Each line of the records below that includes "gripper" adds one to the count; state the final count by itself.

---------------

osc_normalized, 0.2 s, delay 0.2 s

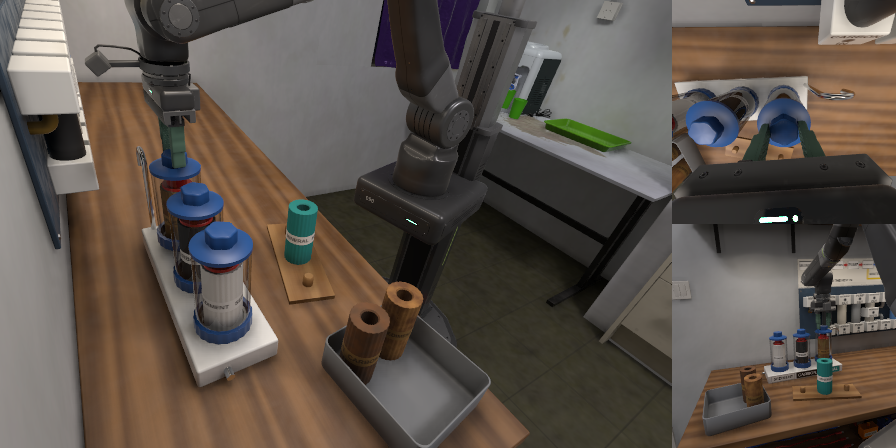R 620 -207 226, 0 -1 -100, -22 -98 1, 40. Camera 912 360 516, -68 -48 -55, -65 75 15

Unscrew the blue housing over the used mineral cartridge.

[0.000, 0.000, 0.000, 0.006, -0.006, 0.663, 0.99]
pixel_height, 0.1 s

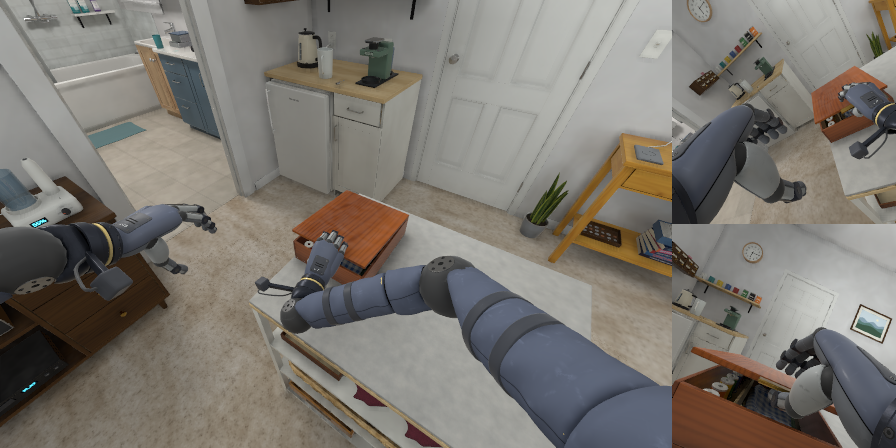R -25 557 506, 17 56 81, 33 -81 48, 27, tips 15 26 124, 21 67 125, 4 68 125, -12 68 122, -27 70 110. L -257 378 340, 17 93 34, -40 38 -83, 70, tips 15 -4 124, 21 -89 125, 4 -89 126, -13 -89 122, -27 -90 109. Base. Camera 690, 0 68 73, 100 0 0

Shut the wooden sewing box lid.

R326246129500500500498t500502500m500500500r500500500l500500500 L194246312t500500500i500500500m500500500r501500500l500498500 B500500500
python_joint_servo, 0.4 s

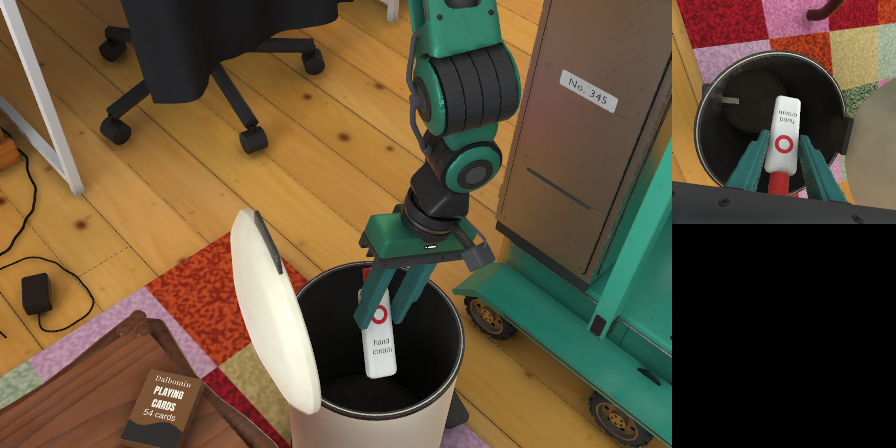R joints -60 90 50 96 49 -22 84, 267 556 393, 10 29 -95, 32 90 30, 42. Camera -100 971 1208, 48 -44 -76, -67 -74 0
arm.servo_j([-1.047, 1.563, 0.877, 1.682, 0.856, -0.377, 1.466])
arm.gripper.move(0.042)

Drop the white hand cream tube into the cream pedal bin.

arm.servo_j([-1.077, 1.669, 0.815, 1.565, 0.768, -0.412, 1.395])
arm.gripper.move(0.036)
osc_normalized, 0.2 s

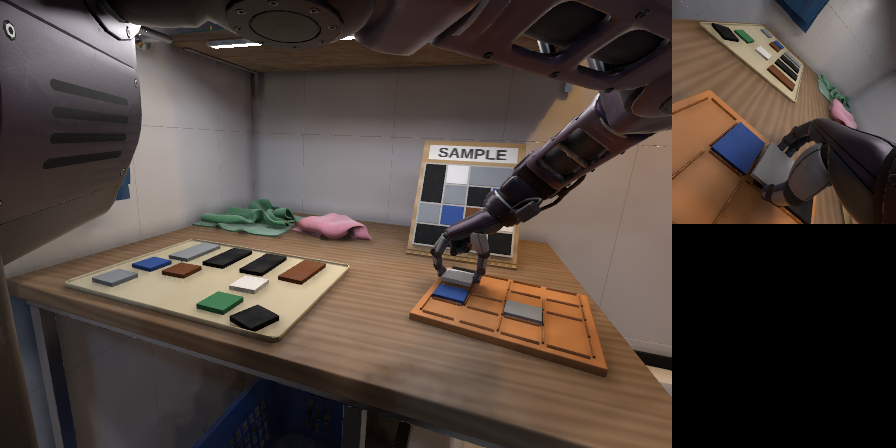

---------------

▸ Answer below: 2